Marco Paolini e i Mercanti di Liquore. Sputi

di Nicola Degani
“Stelle comuni, nessuno se ne cura, ma proprio grazie a loro la notte è meno scura”. Le parole di Gianni Rodari sembrano proprio riferirsi a questo disco, uscito senza molto clamore dieci anni fa, ma che ha saputo rimanere impresso nella mente e nel cuore di chi ama la musica folk o il teatro civile (o entrambi). Sputi è un album particolare, una raccolta che nasce dalla collaborazione tra Marco Paolini, il celebre (e bravo!) attore de Il racconto del Vajont, i Bestiari e Il milione, e i Mercanti di Liquore, estrosi e apprezzati esponenti del folk nostrano.
Questa “stella comune” ha lasciato il segno, proprio in virtù della sua unicità. Ed il motivo è che si tratta di un’antologia musicale strana, quasi difficile sotto certi aspetti, se non altro per la sua doppia valenza di disco a sé stante e di pièce teatrale, che nacque un po’ per caso dalla voglia di questi artisti di lavorare assieme. Il risultato fu uno spettacolo nel 2003, SONG N. 32, un concerto popolare “variabile” il cui filo conduttore è l’acqua, da intendersi in quanto risorsa e non come merce. Uno spettacolo che portò poi alla nascita di questo disco, un viaggio compiuto montando e arrangiando testi diversi e particolari, come i Canti Orfici di Dino Campana, le filastrocche di Gianni Rodari e la poesia di Giacomo Noventa, Ernesto Calzavera, Biagio Marin, Erri De Luca (e Paolini stesso). L’estrema attualità della tematica centrale dello spettacolo (basti pensare ai recenti referendum sull’acqua pubblica e ai numerosissimi movimenti che tuttora si battono per la loro attuazione) rende dunque evidente la ragione per cui, anche a dieci anni dall’uscita, il disco ha ancora molto da dire.
I Mercanti di Liquore regalano una grande prova d’autore: Lorenzo Monguzzi, con la sua voce calda e intensa, seppur pacata, accompagnato dalla chitarra di Simone Spreafico e dalla fisarmonica di Piero Mucili, avvolge noi “spettatori” con melodie trascinanti, quasi sentimenti in forma di note: non c’è mai una accavallarsi tra la componente melodica ed il recitato di Marco Paolini. Un effetto forte, ammaliante, che strega e non molla tanto facilmente. A sua volta l’attore offre il suo meglio sia con l’arte comica (come in Re Federico) che attraverso interpretazioni decisamente più serie, come in Il sergente nella neve, magnifico brano che mescola un estratto da Mario Rigoni-Stern e La Tradotta di Rodari (autore che, in quanto a citazioni, fa un po’ la parte del leone in tutto l’album).

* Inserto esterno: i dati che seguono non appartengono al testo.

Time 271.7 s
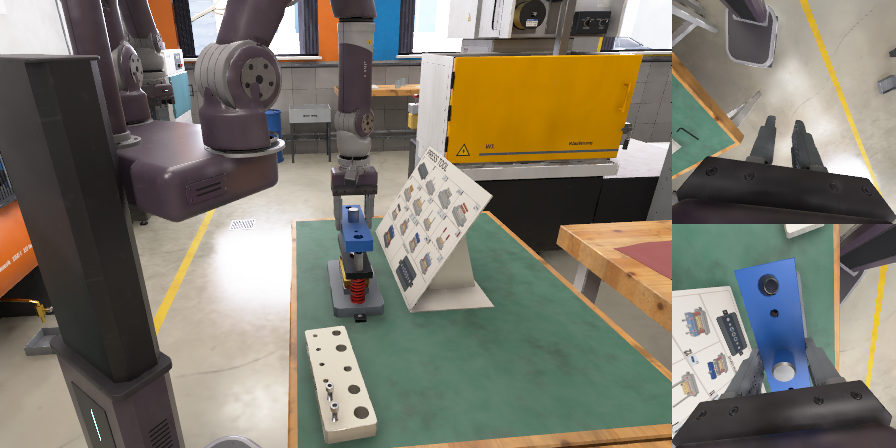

Il cuore del disco è rappresentato da questa “Trilogia dell’acqua”, ovvero Due parti di idrogeno e una di ossigeno, Mare Adriatico (entrambi i brani riprese delle Filastrocche in Cielo e in Terra, sempre di Rodari) e La regola acquea, brano che rappresenta poi il manifesto programmatico del progetto, un’ode che mischia frammenti dello stesso Paolini e di Biagio Marin. Tuttavia non si può non rimanere toccati da pezzi come La notte mi par bella (una Petite promenade du poète di Dino Campana suggestivamente musicata) o Sette fratelli, la splendida, sincopata e incalzante ballata dedicata ai fratelli Cervi e ispirata di nuovo a Gianni Rodari, per ricordare quello che forse è uno degli esempi a tutt’oggi ancora più ragguardevoli della resistenza antifascista.
Un disco consigliatissimo, ispirato e ispiratore, non solo per l’intensità lirica che gli dà forza, ma proprio perché è indiscutibilmente bello da ascoltare. E riascoltare, a maggior ragione, ora che RaiTre ripropone – da poche settimane e fino alla fine di dicembre – gli Album di Marco Paolini, lo spettacolo nato dagli allestimenti teatrali che l’attore ha iniziato a portare sui palchi dall’87, trasmesso in televisione la prima volta nel 2005, di cui il disco è la colonna sonora e che ha contribuito un po’ a farne la fortuna.